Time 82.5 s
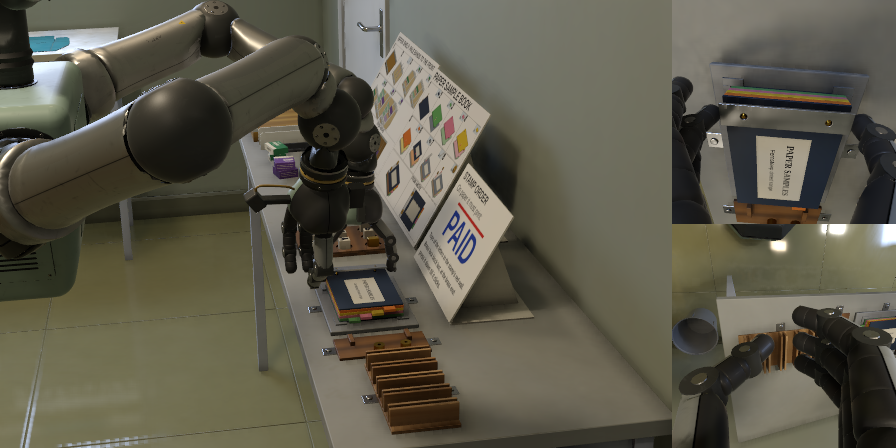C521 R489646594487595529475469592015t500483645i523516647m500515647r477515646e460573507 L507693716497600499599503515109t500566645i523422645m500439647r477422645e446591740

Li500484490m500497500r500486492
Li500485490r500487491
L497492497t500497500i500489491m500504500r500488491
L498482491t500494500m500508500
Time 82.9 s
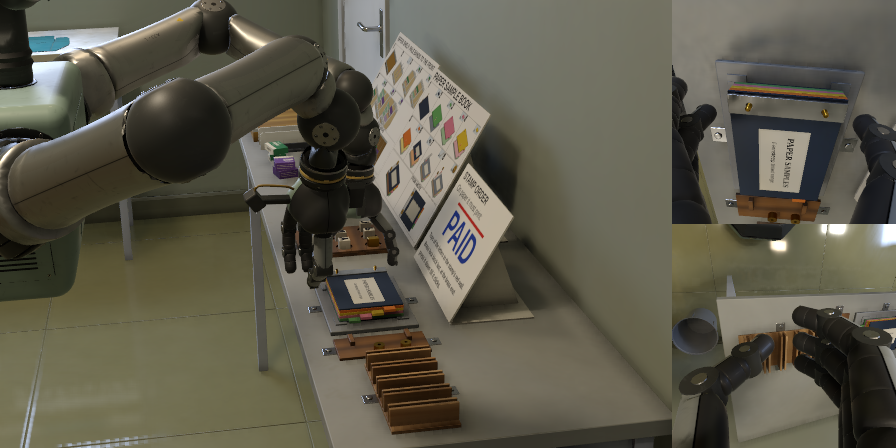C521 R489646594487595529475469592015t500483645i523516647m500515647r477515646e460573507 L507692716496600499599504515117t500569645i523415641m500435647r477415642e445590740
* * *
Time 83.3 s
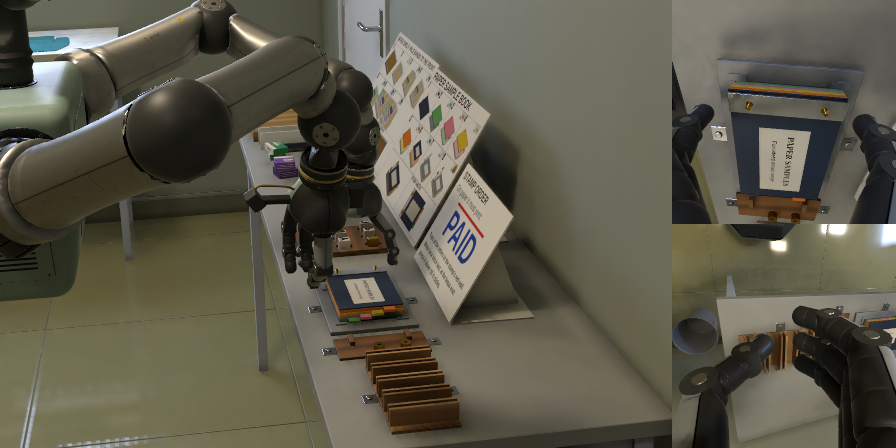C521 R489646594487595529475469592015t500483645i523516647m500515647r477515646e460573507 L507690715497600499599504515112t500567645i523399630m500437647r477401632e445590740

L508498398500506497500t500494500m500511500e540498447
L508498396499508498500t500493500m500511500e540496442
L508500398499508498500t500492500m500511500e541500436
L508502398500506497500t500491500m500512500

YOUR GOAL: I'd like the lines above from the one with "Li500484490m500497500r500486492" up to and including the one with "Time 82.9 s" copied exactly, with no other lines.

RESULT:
Li500484490m500497500r500486492
Li500485490r500487491
L497492497t500497500i500489491m500504500r500488491
L498482491t500494500m500508500
Time 82.9 s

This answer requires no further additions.